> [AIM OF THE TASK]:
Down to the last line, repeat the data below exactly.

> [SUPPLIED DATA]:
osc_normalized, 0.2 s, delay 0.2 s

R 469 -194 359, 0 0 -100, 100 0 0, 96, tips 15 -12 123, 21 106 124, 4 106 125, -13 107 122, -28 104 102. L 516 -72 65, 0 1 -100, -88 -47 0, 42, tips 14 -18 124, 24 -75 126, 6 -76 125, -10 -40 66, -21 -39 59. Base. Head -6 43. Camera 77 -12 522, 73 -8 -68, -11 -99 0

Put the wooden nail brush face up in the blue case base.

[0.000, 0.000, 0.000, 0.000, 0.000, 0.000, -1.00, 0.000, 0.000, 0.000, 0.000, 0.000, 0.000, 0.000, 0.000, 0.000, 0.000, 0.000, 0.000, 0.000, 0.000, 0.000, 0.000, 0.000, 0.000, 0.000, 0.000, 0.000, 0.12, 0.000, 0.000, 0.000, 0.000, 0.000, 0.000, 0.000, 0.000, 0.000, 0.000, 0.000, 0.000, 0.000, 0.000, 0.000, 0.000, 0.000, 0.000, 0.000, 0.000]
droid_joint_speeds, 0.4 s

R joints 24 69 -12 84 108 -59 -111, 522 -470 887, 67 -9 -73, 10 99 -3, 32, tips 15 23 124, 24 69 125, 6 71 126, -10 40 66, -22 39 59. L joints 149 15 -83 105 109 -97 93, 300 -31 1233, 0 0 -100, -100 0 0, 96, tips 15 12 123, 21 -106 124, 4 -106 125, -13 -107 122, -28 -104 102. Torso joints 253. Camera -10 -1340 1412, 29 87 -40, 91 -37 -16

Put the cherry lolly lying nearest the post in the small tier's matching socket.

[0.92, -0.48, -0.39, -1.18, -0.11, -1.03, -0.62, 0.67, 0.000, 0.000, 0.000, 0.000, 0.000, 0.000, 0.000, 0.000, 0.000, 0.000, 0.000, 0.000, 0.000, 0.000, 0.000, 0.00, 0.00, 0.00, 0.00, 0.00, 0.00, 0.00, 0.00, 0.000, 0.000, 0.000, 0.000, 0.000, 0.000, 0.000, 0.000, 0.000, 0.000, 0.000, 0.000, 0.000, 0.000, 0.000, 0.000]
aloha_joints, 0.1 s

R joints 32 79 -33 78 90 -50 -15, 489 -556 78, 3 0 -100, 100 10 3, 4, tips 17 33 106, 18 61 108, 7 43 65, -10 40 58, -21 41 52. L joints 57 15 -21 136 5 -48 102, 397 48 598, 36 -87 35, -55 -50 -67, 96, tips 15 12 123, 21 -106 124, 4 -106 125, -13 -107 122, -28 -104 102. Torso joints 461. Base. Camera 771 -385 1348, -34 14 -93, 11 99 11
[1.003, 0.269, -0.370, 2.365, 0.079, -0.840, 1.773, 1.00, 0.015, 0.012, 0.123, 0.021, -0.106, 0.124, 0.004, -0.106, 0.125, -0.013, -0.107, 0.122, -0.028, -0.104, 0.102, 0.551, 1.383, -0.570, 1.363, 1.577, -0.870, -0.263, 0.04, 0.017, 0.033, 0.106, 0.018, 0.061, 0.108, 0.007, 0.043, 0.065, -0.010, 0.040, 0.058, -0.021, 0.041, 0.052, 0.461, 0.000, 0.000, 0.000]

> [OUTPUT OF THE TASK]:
osc_normalized, 0.2 s, delay 0.2 s

R 469 -194 359, 0 0 -100, 100 0 0, 96, tips 15 -12 123, 21 106 124, 4 106 125, -13 107 122, -28 104 102. L 516 -72 65, 0 1 -100, -88 -47 0, 42, tips 14 -18 124, 24 -75 126, 6 -76 125, -10 -40 66, -21 -39 59. Base. Head -6 43. Camera 77 -12 522, 73 -8 -68, -11 -99 0

Put the wooden nail brush face up in the blue case base.

[0.000, 0.000, 0.000, 0.000, 0.000, 0.000, -1.00, 0.000, 0.000, 0.000, 0.000, 0.000, 0.000, 0.000, 0.000, 0.000, 0.000, 0.000, 0.000, 0.000, 0.000, 0.000, 0.000, 0.000, 0.000, 0.000, 0.000, 0.000, 0.12, 0.000, 0.000, 0.000, 0.000, 0.000, 0.000, 0.000, 0.000, 0.000, 0.000, 0.000, 0.000, 0.000, 0.000, 0.000, 0.000, 0.000, 0.000, 0.000, 0.000]
droid_joint_speeds, 0.4 s

R joints 24 69 -12 84 108 -59 -111, 522 -470 887, 67 -9 -73, 10 99 -3, 32, tips 15 23 124, 24 69 125, 6 71 126, -10 40 66, -22 39 59. L joints 149 15 -83 105 109 -97 93, 300 -31 1233, 0 0 -100, -100 0 0, 96, tips 15 12 123, 21 -106 124, 4 -106 125, -13 -107 122, -28 -104 102. Torso joints 253. Camera -10 -1340 1412, 29 87 -40, 91 -37 -16

Put the cherry lolly lying nearest the post in the small tier's matching socket.

[0.92, -0.48, -0.39, -1.18, -0.11, -1.03, -0.62, 0.67, 0.000, 0.000, 0.000, 0.000, 0.000, 0.000, 0.000, 0.000, 0.000, 0.000, 0.000, 0.000, 0.000, 0.000, 0.000, 0.00, 0.00, 0.00, 0.00, 0.00, 0.00, 0.00, 0.00, 0.000, 0.000, 0.000, 0.000, 0.000, 0.000, 0.000, 0.000, 0.000, 0.000, 0.000, 0.000, 0.000, 0.000, 0.000, 0.000]
aloha_joints, 0.1 s

R joints 32 79 -33 78 90 -50 -15, 489 -556 78, 3 0 -100, 100 10 3, 4, tips 17 33 106, 18 61 108, 7 43 65, -10 40 58, -21 41 52. L joints 57 15 -21 136 5 -48 102, 397 48 598, 36 -87 35, -55 -50 -67, 96, tips 15 12 123, 21 -106 124, 4 -106 125, -13 -107 122, -28 -104 102. Torso joints 461. Base. Camera 771 -385 1348, -34 14 -93, 11 99 11
[1.003, 0.269, -0.370, 2.365, 0.079, -0.840, 1.773, 1.00, 0.015, 0.012, 0.123, 0.021, -0.106, 0.124, 0.004, -0.106, 0.125, -0.013, -0.107, 0.122, -0.028, -0.104, 0.102, 0.551, 1.383, -0.570, 1.363, 1.577, -0.870, -0.263, 0.04, 0.017, 0.033, 0.106, 0.018, 0.061, 0.108, 0.007, 0.043, 0.065, -0.010, 0.040, 0.058, -0.021, 0.041, 0.052, 0.461, 0.000, 0.000, 0.000]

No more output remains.